The outgoing president’s initial foreign policy team seemed to hardly understand the system they were taking over, much less share a vision for it. Halie Soifer, a former State Department official under Presidents Obama and George W. Bush who has also advised Vice President-elect Kamala Harris and senators close to Biden, noted the difference between the team in waiting and Trump’s relationship with his first secretary of state, Rex Tillerson.

“They met for the first time in the interview. It’s just such an incredible contrast: Those two men did not know each other. ... Rex Tillerson probably still doesn’t know what Donald Trump’s worldview is,” said Soifer, now the executive director of the Jewish Democratic Council of America. “With Biden and Blinken, they’re almost family at this point.

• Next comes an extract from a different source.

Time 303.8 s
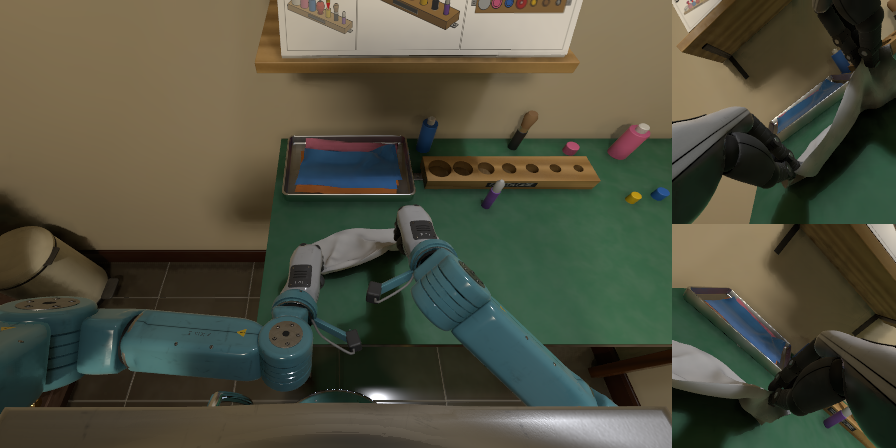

They are incredibly close. And similar things could be said about Jake Sullivan.”

A Team Of Allies

Obama became president after less than four years as a senator, which had been his first position that required work on foreign policy. He gathered national security advisers fast and had a deep bench of Democratic talent to choose from, but the figures he elevated were primarily associated with others in the party ― like his primary rival Hillary Clinton, who became his first secretary of state, or John Kerry, the Democratic presidential nominee before Obama and his top diplomat in his second term.

As Obama confronted crises abroad, the feeling that there were different, sometimes competing centers of power at the White House, the State Department, the Pentagon and elsewhere never fully abated. The question of who best represented the president or who could swing his views was frequently debated both publicly and privately.

Under Trump, who saw diplomacy as a question of how nicely foreigners treated him and was even less familiar with the world of national security experts, the fractures among important agencies working on global affairs became even starker. Trump’s penchant for sudden hires and fires based on a dizzying mix of personal and ideological reasons exacerbated the sense that no one really knew who was in charge or what the U.S. was trying to do.

President Donald Trump had little familiarity with his first secretary of state, Rex Tillerson (left), before he appointed him. Trump eventually fired him via tweet. (Photo: Kevin Lamarque/Reuters)
President Donald Trump had little familiarity with his first secretary of state, Rex Tillerson (left), before he appointed him. Trump eventually fired him via tweet. (Photo: Kevin Lamarque/Reuters)

Biden’s Washington will operate very differently.

At Foggy Bottom, for instance, Blinken will have a clear mandate. “There is no doubt not only that he has the ear of the president but that he has been a part of shaping Biden’s worldview and policies. He just intuitively knows where Biden stands on every issue that matters,” Soifer said.

Former officials expect coherence and team spirit to grow even stronger between Biden and his top advisers after having secured such a hard-won election victory.

John Brennan, a former CIA director, believes that will be the case for chief intelligence official-to-be Haines, who, like Blinken, previously worked with Biden in the Senate. “She enjoys the complete trust and confidence of Joe Biden, who will look to Avril to restore integrity and honesty at the helm of the intelligence community,” Brennan said in a statement.

And international observers welcome the sense of predictability and competence that many believe has been missing for four years.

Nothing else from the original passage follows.